Jusqu’à il y a un peu plus d’un an, le Canada n’avait pas de stratégie ou de cadre pancanadien global pour atteindre cet objectif. La politique climatique a été menée en grande partie par les provinces. À la mi-2017, les quatre provinces les plus peuplées, représentant 86 % de la population canadienne et 81 % des émissions, avaient mis en place des régimes de tarification du carbone. La Colombie-Britannique a une taxe carbone neutre en revenus depuis 2008, actuellement de 35 dollars la tonne en 2018, et en augmentation de 5 dollars par année; Le Québec a un système de plafonnement et d’échange depuis 2013, lié à la Californie; L’Ontario a établi un système de plafonnement et d’échange en 2017 et, de concert avec la Californie et le Québec, a signé un accord liant leurs marchés du carbone; Le système de l’Alberta prévoit des objectifs d’intensité des émissions pour les principaux émetteurs, un plafond des émissions de GES de 100 millions de tonnes provenant des sables bitumineux, des échanges compensatoires et, pour les autres secteurs de l’économie, une large taxe sur le carbone de 30 dollars la tonne en 2018, assortie d’un rabais pour les ménages à revenu faible et moyen.

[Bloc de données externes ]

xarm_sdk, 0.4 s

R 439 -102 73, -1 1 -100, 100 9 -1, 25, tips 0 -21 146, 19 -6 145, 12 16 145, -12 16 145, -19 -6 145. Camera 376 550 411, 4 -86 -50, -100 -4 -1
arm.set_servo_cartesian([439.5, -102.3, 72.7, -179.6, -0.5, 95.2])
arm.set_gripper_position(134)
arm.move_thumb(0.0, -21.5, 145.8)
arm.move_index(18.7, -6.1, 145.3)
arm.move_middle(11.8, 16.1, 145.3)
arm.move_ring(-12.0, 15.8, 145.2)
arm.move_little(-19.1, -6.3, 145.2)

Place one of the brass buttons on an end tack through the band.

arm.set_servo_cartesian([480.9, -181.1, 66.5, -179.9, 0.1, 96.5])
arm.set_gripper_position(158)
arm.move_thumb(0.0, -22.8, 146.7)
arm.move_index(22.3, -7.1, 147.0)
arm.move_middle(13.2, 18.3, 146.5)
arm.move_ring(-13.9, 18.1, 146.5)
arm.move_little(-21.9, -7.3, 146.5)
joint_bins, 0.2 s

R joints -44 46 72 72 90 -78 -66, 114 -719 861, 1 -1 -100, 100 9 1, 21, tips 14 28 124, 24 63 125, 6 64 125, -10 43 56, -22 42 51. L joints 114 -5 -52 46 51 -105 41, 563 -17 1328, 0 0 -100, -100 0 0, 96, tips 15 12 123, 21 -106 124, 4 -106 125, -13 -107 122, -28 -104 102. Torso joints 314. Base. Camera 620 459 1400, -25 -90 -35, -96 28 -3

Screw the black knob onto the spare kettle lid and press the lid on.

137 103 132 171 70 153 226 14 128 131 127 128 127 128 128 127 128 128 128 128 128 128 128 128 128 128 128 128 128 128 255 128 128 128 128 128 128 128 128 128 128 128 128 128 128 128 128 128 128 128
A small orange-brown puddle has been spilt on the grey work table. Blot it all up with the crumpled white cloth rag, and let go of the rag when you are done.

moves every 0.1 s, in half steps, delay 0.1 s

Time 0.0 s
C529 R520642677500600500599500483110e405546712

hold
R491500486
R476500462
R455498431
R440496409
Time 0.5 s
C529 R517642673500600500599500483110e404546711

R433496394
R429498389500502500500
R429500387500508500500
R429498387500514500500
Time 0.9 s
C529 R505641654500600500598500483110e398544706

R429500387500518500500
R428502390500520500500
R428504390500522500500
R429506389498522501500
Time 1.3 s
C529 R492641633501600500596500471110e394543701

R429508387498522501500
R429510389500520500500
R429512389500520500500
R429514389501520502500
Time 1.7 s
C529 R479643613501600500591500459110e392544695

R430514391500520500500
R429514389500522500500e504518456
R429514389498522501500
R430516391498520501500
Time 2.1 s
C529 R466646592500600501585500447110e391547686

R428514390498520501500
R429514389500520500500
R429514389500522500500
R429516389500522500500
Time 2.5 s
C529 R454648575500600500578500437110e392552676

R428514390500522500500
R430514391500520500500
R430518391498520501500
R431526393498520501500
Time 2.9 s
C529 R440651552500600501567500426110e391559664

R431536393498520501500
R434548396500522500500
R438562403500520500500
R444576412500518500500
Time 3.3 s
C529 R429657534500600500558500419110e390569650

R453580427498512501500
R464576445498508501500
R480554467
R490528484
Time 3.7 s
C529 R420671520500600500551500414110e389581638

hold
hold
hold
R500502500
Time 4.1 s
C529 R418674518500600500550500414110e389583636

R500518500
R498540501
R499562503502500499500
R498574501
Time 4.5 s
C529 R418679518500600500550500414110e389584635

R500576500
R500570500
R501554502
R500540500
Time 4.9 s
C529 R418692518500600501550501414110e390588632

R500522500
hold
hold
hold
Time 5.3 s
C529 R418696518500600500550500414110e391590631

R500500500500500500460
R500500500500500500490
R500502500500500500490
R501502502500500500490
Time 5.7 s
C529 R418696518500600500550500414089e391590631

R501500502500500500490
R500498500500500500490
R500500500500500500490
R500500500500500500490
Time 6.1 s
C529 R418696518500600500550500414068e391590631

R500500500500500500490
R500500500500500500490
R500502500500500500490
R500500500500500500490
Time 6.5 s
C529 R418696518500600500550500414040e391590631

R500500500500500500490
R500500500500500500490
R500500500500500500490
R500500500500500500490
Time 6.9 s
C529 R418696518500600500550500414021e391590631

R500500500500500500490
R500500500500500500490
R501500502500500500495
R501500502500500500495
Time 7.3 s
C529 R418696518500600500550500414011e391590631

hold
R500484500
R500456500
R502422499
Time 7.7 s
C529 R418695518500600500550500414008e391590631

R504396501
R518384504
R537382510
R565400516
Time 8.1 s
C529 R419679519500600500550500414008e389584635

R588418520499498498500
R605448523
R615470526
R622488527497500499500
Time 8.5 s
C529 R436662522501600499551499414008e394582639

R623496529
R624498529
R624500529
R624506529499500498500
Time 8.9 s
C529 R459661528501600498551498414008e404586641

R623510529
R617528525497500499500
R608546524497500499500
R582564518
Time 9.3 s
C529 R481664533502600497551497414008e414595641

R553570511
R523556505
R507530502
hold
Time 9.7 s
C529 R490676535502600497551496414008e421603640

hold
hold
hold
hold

Le plan de l’Alberta en particulier est salué par l’OCDE: “Dans ce contexte difficile, la province est devenue l’une des premières économies basées sur les combustibles fossiles au monde à mettre en œuvre une tarification ambitieuse du carbone “. 21

Le Canada est une fédération décentralisée dont la Constitution confère aux provinces de vastes responsabilités, notamment en matière de politique environnementale, de politique énergétique et de gestion des ressources naturelles. De plus, la relation avec les peuples autochtones est un élément important du cadre institutionnel du Canada et revêt une importance particulière pour le gouvernement actuel du Canada. Pour être efficace, un plan de lutte contre les changements climatiques ne peut pas être seulement fédéral, provincial et territorial; il doit réunir tous les partenaires de la fédération.

Les discussions entre les gouvernements fédéral, provinciaux et territoriaux ont abouti, en décembre 2016, au Cadre pancanadien sur la croissance propre et les changements climatiques. 22 Le gouvernement fédéral et 12 des 13 provinces et territoires ont adopté ce Cadre pancanadien, qui établit non seulement le cadre de mise en œuvre des politiques d’émissions de GES pour atteindre ou dépasser une réduction de 30 % par rapport aux niveaux de 2005 d’ici 2030, mais examine également les cibles respectives au fil du temps, afin d’obtenir des réductions plus substantielles, conformément à l’Accord de Paris.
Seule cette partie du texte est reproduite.